Data API
This module provides data loading and preprocessing utilities.
Dataset Support
GSM8K (Grade School Math)
Default dataset for math reasoning tasks:
# Auto-loaded with default configuration
Dataset specifications:
Task: Grade school math word problems
Format: Question → Answer with step-by-step reasoning
Size: ~8,000 training examples
Data source: Hugging Face datasets
Example:
Question: Natalia sold clips to 48 of her friends in April, and then she sold
clips to 42 of her friends in May.
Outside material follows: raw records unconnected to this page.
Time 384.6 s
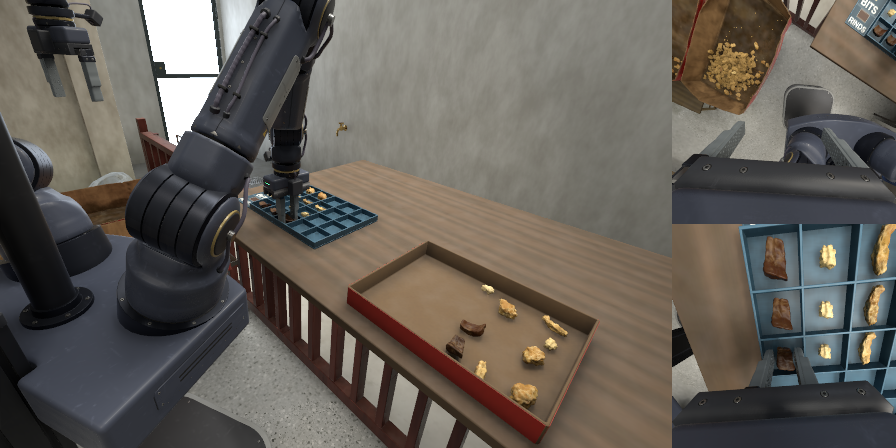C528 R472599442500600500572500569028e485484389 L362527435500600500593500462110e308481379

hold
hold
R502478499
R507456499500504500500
If she got $2.50 for each clip, how much
money did she earn in total?
Answer: Natalia sold clips to 48 + 42 = 90 friends in total.
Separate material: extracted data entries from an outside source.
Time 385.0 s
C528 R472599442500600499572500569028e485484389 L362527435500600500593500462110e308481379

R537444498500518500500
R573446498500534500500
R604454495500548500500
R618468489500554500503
If she got $2.50 for each clip, she earned 90 * $2.50 = $225.
Data Loading
The framework automatically handles:
Downloading: Fetches dataset from source if not cached
Splitting: Creates train/validation/test splits
Tokenization: Converts text to token IDs
Batching: Creates mini-batches for training
Padding: Handles variable-length sequences
Custom Datasets
To use a custom dataset, create a data loading function in src/agent_tunix/data.py:
def load_custom_dataset(dataset_path, tokenizer, max_length=512):
"""Load custom dataset and tokenize."""
# 1. Load data from your source
examples = load_data(dataset_path)
# 2. Format as (prompt, answer) pairs
formatted = [
{"prompt": ex["question"], "answer": ex["answer"]}
for ex in examples
]
# 3. Tokenize
tokenized = tokenizer(
[f"{ex['prompt']} {ex['answer']}" for ex in formatted],
truncation=True,
max_length=max_length,
return_tensors="np"
)
# 4. Return dataset object
return formatted, tokenized
Data Format Requirements
Minimum required fields:
{
"prompt": "What is 2 + 2?",
"answer": "The answer is 4."
}
For math problems, we recommend step-by-step format:
{
"prompt": "What is 2 + 2?",
"answer": "2 + 2 = 4. The answer is 4."
}
Tokenization
The framework uses the model’s tokenizer:
from transformers import AutoTokenizer
tokenizer = AutoTokenizer.from_pretrained("google/gemma-1b")
# Tokenize input
tokens = tokenizer("What is 2 + 2?", return_tensors="pt")
# Token IDs
print(tokens['input_ids'])
# Attention masks (1 for real tokens, 0 for padding)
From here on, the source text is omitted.